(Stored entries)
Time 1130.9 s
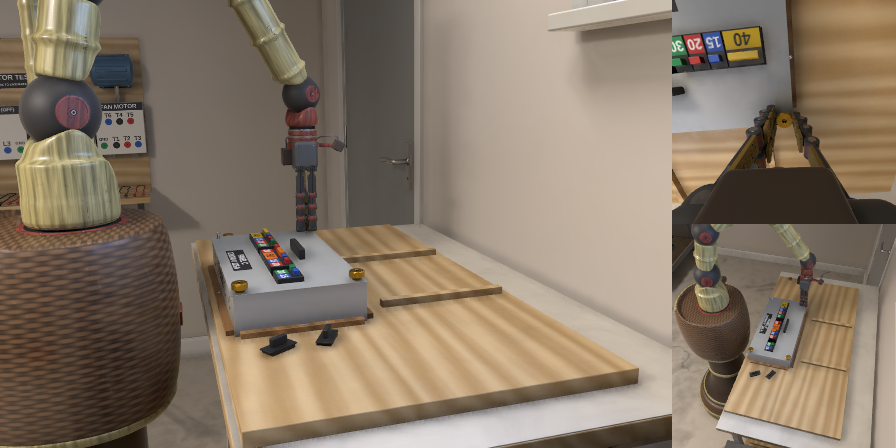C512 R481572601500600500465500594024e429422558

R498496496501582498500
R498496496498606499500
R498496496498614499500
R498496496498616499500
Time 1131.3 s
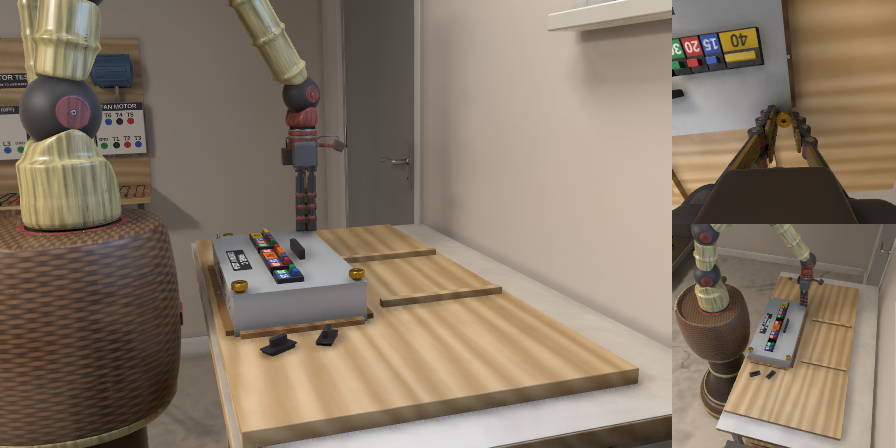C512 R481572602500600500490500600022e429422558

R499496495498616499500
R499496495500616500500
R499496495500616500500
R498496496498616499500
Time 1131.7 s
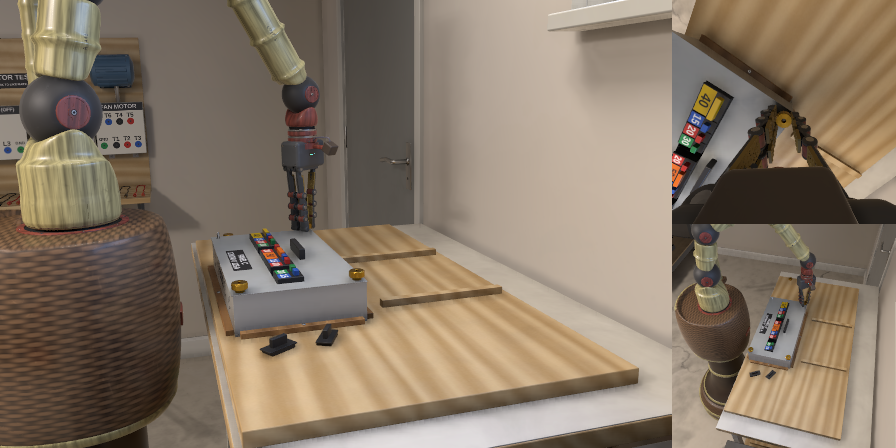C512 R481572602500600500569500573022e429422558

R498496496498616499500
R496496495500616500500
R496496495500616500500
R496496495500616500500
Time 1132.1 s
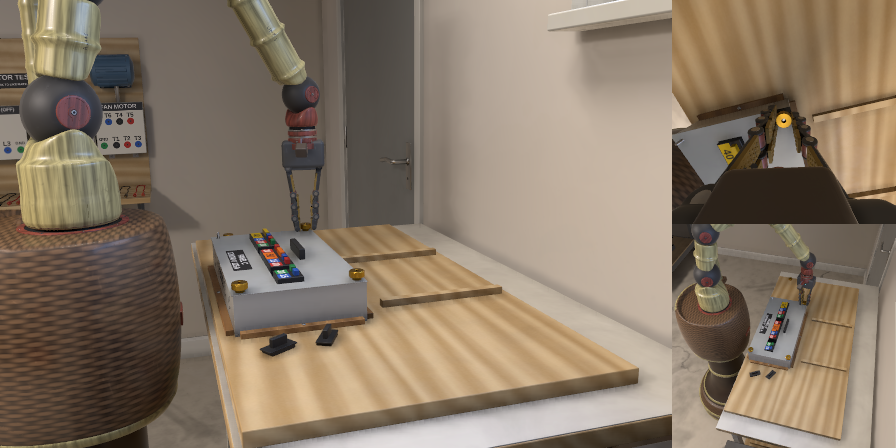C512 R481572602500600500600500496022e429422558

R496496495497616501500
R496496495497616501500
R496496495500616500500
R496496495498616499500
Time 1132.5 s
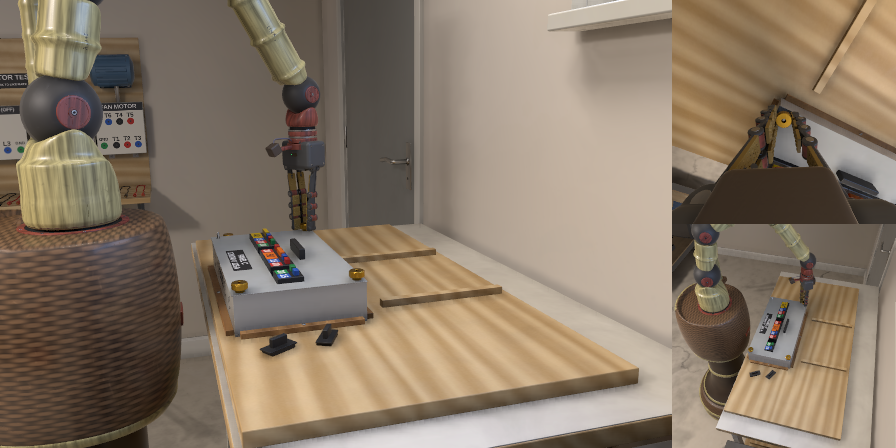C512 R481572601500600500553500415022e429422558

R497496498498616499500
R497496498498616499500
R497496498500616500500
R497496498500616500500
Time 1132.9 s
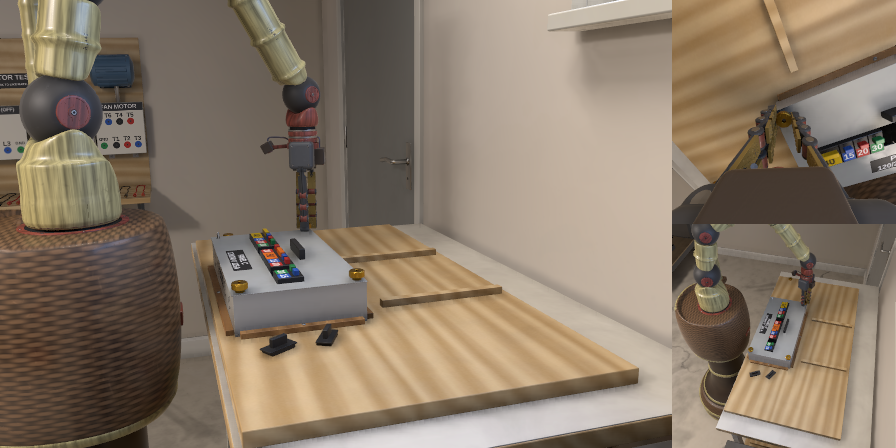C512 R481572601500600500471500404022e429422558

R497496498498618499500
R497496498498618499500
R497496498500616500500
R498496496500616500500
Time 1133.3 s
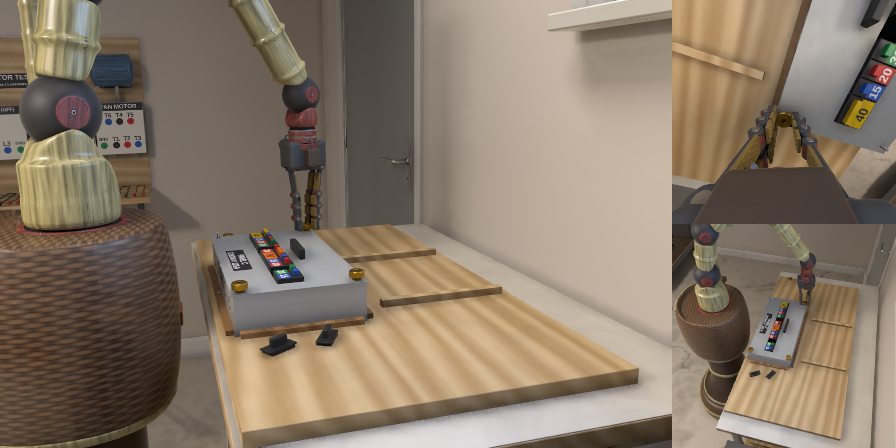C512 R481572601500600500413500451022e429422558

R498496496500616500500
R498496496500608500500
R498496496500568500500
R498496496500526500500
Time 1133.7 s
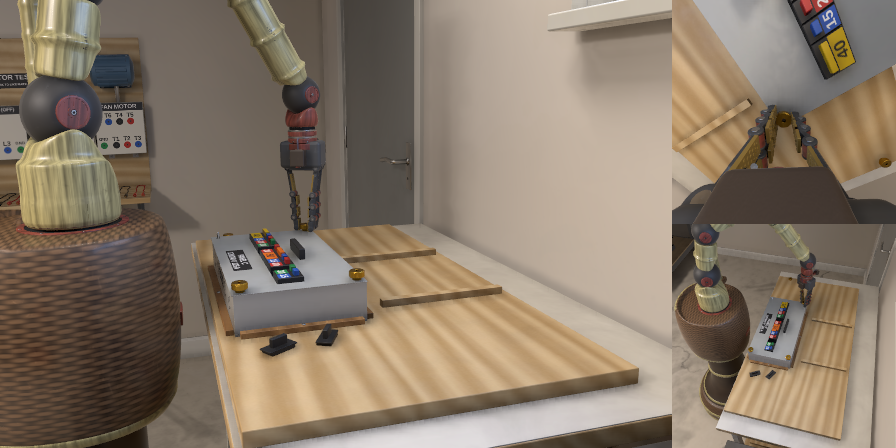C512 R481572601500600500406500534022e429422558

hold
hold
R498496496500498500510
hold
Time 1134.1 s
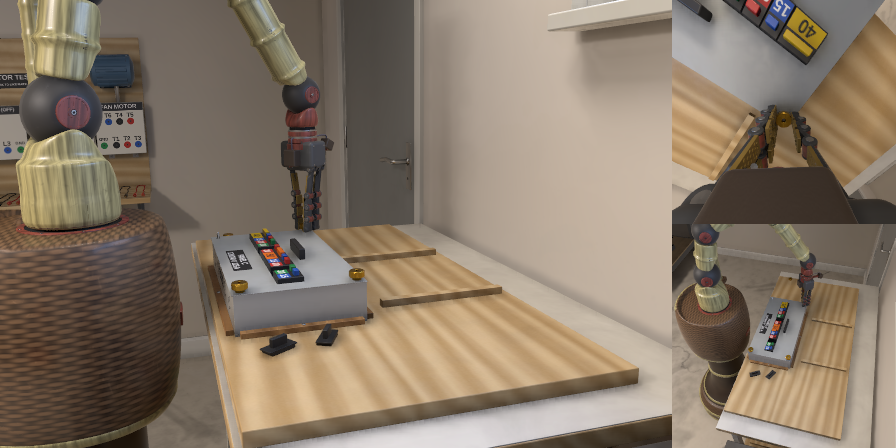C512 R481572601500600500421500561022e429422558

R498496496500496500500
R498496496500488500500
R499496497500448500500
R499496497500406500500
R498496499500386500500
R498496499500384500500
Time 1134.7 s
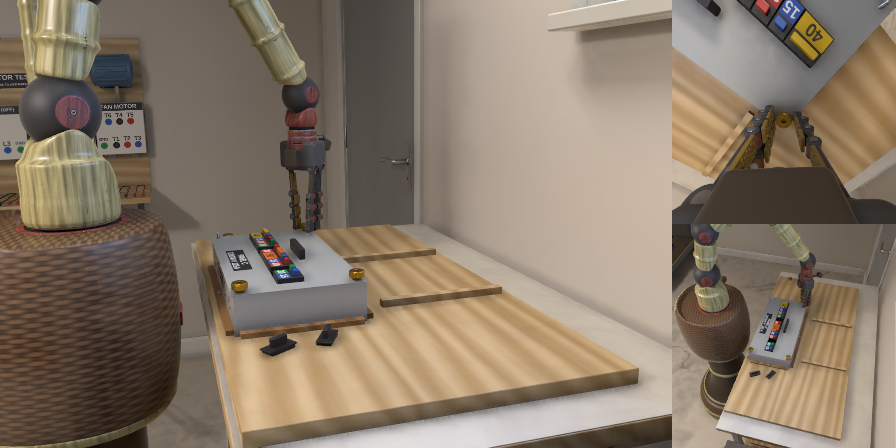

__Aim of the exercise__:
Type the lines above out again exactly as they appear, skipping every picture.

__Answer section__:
Time 1130.9 s
C512 R481572601500600500465500594024e429422558

R498496496501582498500
R498496496498606499500
R498496496498614499500
R498496496498616499500
Time 1131.3 s
C512 R481572602500600500490500600022e429422558

R499496495498616499500
R499496495500616500500
R499496495500616500500
R498496496498616499500
Time 1131.7 s
C512 R481572602500600500569500573022e429422558

R498496496498616499500
R496496495500616500500
R496496495500616500500
R496496495500616500500
Time 1132.1 s
C512 R481572602500600500600500496022e429422558

R496496495497616501500
R496496495497616501500
R496496495500616500500
R496496495498616499500
Time 1132.5 s
C512 R481572601500600500553500415022e429422558

R497496498498616499500
R497496498498616499500
R497496498500616500500
R497496498500616500500
Time 1132.9 s
C512 R481572601500600500471500404022e429422558

R497496498498618499500
R497496498498618499500
R497496498500616500500
R498496496500616500500
Time 1133.3 s
C512 R481572601500600500413500451022e429422558

R498496496500616500500
R498496496500608500500
R498496496500568500500
R498496496500526500500
Time 1133.7 s
C512 R481572601500600500406500534022e429422558

hold
hold
R498496496500498500510
hold
Time 1134.1 s
C512 R481572601500600500421500561022e429422558

R498496496500496500500
R498496496500488500500
R499496497500448500500
R499496497500406500500
R498496499500386500500
R498496499500384500500
Time 1134.7 s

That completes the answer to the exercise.